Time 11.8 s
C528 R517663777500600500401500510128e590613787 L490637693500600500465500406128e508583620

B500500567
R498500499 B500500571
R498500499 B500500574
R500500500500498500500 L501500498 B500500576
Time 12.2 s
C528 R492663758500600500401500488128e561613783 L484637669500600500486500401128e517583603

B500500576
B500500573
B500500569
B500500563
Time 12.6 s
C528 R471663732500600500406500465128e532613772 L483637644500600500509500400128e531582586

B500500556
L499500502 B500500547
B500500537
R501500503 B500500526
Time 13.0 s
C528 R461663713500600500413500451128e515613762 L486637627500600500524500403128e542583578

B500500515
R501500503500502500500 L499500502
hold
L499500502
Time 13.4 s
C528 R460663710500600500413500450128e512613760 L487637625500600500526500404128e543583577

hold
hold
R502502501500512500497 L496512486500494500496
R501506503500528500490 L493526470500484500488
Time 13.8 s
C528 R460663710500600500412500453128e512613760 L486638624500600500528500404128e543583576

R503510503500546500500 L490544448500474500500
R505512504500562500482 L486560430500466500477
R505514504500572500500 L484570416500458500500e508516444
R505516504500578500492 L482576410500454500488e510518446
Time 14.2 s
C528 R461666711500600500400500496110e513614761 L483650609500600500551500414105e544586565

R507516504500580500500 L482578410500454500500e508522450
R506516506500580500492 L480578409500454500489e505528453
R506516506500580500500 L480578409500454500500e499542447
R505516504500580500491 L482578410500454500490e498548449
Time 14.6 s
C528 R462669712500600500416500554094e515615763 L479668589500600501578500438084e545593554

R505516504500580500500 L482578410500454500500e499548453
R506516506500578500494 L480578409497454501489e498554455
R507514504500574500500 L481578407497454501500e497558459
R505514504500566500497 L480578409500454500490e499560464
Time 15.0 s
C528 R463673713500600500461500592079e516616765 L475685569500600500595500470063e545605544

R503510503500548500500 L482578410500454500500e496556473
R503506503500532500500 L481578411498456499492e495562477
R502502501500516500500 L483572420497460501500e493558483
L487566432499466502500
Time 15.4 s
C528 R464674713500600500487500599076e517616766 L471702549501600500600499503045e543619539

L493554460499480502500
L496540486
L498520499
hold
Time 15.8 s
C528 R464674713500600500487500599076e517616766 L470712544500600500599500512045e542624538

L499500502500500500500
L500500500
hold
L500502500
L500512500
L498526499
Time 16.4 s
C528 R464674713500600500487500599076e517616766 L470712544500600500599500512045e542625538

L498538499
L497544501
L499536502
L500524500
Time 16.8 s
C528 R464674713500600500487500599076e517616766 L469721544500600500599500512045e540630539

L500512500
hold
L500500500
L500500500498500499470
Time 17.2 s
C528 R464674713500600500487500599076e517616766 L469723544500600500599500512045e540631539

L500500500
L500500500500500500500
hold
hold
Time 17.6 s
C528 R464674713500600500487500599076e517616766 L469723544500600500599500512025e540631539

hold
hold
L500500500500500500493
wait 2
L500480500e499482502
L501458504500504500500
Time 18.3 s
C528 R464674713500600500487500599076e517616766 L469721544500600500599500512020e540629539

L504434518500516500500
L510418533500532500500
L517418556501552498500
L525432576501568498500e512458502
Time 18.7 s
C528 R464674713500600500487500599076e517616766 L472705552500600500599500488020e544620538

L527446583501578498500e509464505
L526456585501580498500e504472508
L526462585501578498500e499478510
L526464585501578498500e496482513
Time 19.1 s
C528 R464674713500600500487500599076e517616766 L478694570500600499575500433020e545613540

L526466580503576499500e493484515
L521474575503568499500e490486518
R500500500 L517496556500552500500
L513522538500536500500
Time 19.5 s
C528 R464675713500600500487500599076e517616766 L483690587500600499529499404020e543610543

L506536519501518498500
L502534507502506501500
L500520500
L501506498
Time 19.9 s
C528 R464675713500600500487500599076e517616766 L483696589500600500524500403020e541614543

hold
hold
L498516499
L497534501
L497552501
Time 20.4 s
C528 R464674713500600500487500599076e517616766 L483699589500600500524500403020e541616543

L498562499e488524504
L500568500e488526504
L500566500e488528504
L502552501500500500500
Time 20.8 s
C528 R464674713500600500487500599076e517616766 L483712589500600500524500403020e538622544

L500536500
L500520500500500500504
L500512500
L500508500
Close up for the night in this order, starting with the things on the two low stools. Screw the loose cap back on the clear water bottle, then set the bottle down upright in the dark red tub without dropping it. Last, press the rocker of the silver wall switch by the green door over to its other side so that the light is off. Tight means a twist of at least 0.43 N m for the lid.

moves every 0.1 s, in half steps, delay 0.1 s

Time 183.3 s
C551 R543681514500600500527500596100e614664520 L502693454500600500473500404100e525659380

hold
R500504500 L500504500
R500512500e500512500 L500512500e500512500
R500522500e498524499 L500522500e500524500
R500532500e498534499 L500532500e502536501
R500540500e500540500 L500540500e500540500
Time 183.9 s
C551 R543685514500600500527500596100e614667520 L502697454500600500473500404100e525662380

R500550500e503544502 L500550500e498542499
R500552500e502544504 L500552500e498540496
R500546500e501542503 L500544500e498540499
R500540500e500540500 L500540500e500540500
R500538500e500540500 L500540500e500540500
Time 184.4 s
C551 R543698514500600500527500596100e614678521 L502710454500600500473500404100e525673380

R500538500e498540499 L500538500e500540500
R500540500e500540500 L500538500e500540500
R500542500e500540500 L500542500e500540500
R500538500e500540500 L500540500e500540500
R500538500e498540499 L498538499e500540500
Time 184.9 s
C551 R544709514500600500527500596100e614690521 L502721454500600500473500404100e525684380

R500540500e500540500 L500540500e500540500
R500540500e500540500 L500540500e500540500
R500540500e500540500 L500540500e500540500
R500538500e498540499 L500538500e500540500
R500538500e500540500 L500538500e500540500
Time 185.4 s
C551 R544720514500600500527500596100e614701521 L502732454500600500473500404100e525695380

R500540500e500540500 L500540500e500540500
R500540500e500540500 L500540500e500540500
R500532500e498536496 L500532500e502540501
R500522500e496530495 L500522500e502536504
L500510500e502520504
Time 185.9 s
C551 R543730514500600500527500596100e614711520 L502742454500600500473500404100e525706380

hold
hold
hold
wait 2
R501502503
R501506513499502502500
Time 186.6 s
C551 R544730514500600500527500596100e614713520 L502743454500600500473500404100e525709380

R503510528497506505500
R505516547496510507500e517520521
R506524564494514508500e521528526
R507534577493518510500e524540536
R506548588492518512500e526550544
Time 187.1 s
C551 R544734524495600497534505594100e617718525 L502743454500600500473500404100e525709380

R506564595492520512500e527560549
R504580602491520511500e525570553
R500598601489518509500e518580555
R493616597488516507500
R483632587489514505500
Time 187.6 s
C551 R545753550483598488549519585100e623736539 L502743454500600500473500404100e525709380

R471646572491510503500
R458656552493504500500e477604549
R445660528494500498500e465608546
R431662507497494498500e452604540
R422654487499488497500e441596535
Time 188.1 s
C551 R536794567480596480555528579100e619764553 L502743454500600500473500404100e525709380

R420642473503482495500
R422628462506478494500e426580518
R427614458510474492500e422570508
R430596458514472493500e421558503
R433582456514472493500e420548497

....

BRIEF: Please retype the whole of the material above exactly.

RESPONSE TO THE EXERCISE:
Time 11.8 s
C528 R517663777500600500401500510128e590613787 L490637693500600500465500406128e508583620

B500500567
R498500499 B500500571
R498500499 B500500574
R500500500500498500500 L501500498 B500500576
Time 12.2 s
C528 R492663758500600500401500488128e561613783 L484637669500600500486500401128e517583603

B500500576
B500500573
B500500569
B500500563
Time 12.6 s
C528 R471663732500600500406500465128e532613772 L483637644500600500509500400128e531582586

B500500556
L499500502 B500500547
B500500537
R501500503 B500500526
Time 13.0 s
C528 R461663713500600500413500451128e515613762 L486637627500600500524500403128e542583578

B500500515
R501500503500502500500 L499500502
hold
L499500502
Time 13.4 s
C528 R460663710500600500413500450128e512613760 L487637625500600500526500404128e543583577

hold
hold
R502502501500512500497 L496512486500494500496
R501506503500528500490 L493526470500484500488
Time 13.8 s
C528 R460663710500600500412500453128e512613760 L486638624500600500528500404128e543583576

R503510503500546500500 L490544448500474500500
R505512504500562500482 L486560430500466500477
R505514504500572500500 L484570416500458500500e508516444
R505516504500578500492 L482576410500454500488e510518446
Time 14.2 s
C528 R461666711500600500400500496110e513614761 L483650609500600500551500414105e544586565

R507516504500580500500 L482578410500454500500e508522450
R506516506500580500492 L480578409500454500489e505528453
R506516506500580500500 L480578409500454500500e499542447
R505516504500580500491 L482578410500454500490e498548449
Time 14.6 s
C528 R462669712500600500416500554094e515615763 L479668589500600501578500438084e545593554

R505516504500580500500 L482578410500454500500e499548453
R506516506500578500494 L480578409497454501489e498554455
R507514504500574500500 L481578407497454501500e497558459
R505514504500566500497 L480578409500454500490e499560464
Time 15.0 s
C528 R463673713500600500461500592079e516616765 L475685569500600500595500470063e545605544

R503510503500548500500 L482578410500454500500e496556473
R503506503500532500500 L481578411498456499492e495562477
R502502501500516500500 L483572420497460501500e493558483
L487566432499466502500
Time 15.4 s
C528 R464674713500600500487500599076e517616766 L471702549501600500600499503045e543619539

L493554460499480502500
L496540486
L498520499
hold
Time 15.8 s
C528 R464674713500600500487500599076e517616766 L470712544500600500599500512045e542624538

L499500502500500500500
L500500500
hold
L500502500
L500512500
L498526499
Time 16.4 s
C528 R464674713500600500487500599076e517616766 L470712544500600500599500512045e542625538

L498538499
L497544501
L499536502
L500524500
Time 16.8 s
C528 R464674713500600500487500599076e517616766 L469721544500600500599500512045e540630539

L500512500
hold
L500500500
L500500500498500499470
Time 17.2 s
C528 R464674713500600500487500599076e517616766 L469723544500600500599500512045e540631539

L500500500
L500500500500500500500
hold
hold
Time 17.6 s
C528 R464674713500600500487500599076e517616766 L469723544500600500599500512025e540631539

hold
hold
L500500500500500500493
wait 2
L500480500e499482502
L501458504500504500500
Time 18.3 s
C528 R464674713500600500487500599076e517616766 L469721544500600500599500512020e540629539

L504434518500516500500
L510418533500532500500
L517418556501552498500
L525432576501568498500e512458502
Time 18.7 s
C528 R464674713500600500487500599076e517616766 L472705552500600500599500488020e544620538

L527446583501578498500e509464505
L526456585501580498500e504472508
L526462585501578498500e499478510
L526464585501578498500e496482513
Time 19.1 s
C528 R464674713500600500487500599076e517616766 L478694570500600499575500433020e545613540

L526466580503576499500e493484515
L521474575503568499500e490486518
R500500500 L517496556500552500500
L513522538500536500500
Time 19.5 s
C528 R464675713500600500487500599076e517616766 L483690587500600499529499404020e543610543

L506536519501518498500
L502534507502506501500
L500520500
L501506498
Time 19.9 s
C528 R464675713500600500487500599076e517616766 L483696589500600500524500403020e541614543

hold
hold
L498516499
L497534501
L497552501
Time 20.4 s
C528 R464674713500600500487500599076e517616766 L483699589500600500524500403020e541616543

L498562499e488524504
L500568500e488526504
L500566500e488528504
L502552501500500500500
Time 20.8 s
C528 R464674713500600500487500599076e517616766 L483712589500600500524500403020e538622544

L500536500
L500520500500500500504
L500512500
L500508500
Close up for the night in this order, starting with the things on the two low stools. Screw the loose cap back on the clear water bottle, then set the bottle down upright in the dark red tub without dropping it. Last, press the rocker of the silver wall switch by the green door over to its other side so that the light is off. Tight means a twist of at least 0.43 N m for the lid.

moves every 0.1 s, in half steps, delay 0.1 s

Time 183.3 s
C551 R543681514500600500527500596100e614664520 L502693454500600500473500404100e525659380

hold
R500504500 L500504500
R500512500e500512500 L500512500e500512500
R500522500e498524499 L500522500e500524500
R500532500e498534499 L500532500e502536501
R500540500e500540500 L500540500e500540500
Time 183.9 s
C551 R543685514500600500527500596100e614667520 L502697454500600500473500404100e525662380

R500550500e503544502 L500550500e498542499
R500552500e502544504 L500552500e498540496
R500546500e501542503 L500544500e498540499
R500540500e500540500 L500540500e500540500
R500538500e500540500 L500540500e500540500
Time 184.4 s
C551 R543698514500600500527500596100e614678521 L502710454500600500473500404100e525673380

R500538500e498540499 L500538500e500540500
R500540500e500540500 L500538500e500540500
R500542500e500540500 L500542500e500540500
R500538500e500540500 L500540500e500540500
R500538500e498540499 L498538499e500540500
Time 184.9 s
C551 R544709514500600500527500596100e614690521 L502721454500600500473500404100e525684380

R500540500e500540500 L500540500e500540500
R500540500e500540500 L500540500e500540500
R500540500e500540500 L500540500e500540500
R500538500e498540499 L500538500e500540500
R500538500e500540500 L500538500e500540500
Time 185.4 s
C551 R544720514500600500527500596100e614701521 L502732454500600500473500404100e525695380

R500540500e500540500 L500540500e500540500
R500540500e500540500 L500540500e500540500
R500532500e498536496 L500532500e502540501
R500522500e496530495 L500522500e502536504
L500510500e502520504
Time 185.9 s
C551 R543730514500600500527500596100e614711520 L502742454500600500473500404100e525706380

hold
hold
hold
wait 2
R501502503
R501506513499502502500
Time 186.6 s
C551 R544730514500600500527500596100e614713520 L502743454500600500473500404100e525709380

R503510528497506505500
R505516547496510507500e517520521
R506524564494514508500e521528526
R507534577493518510500e524540536
R506548588492518512500e526550544
Time 187.1 s
C551 R544734524495600497534505594100e617718525 L502743454500600500473500404100e525709380

R506564595492520512500e527560549
R504580602491520511500e525570553
R500598601489518509500e518580555
R493616597488516507500
R483632587489514505500
Time 187.6 s
C551 R545753550483598488549519585100e623736539 L502743454500600500473500404100e525709380

R471646572491510503500
R458656552493504500500e477604549
R445660528494500498500e465608546
R431662507497494498500e452604540
R422654487499488497500e441596535
Time 188.1 s
C551 R536794567480596480555528579100e619764553 L502743454500600500473500404100e525709380

R420642473503482495500
R422628462506478494500e426580518
R427614458510474492500e422570508
R430596458514472493500e421558503
R433582456514472493500e420548497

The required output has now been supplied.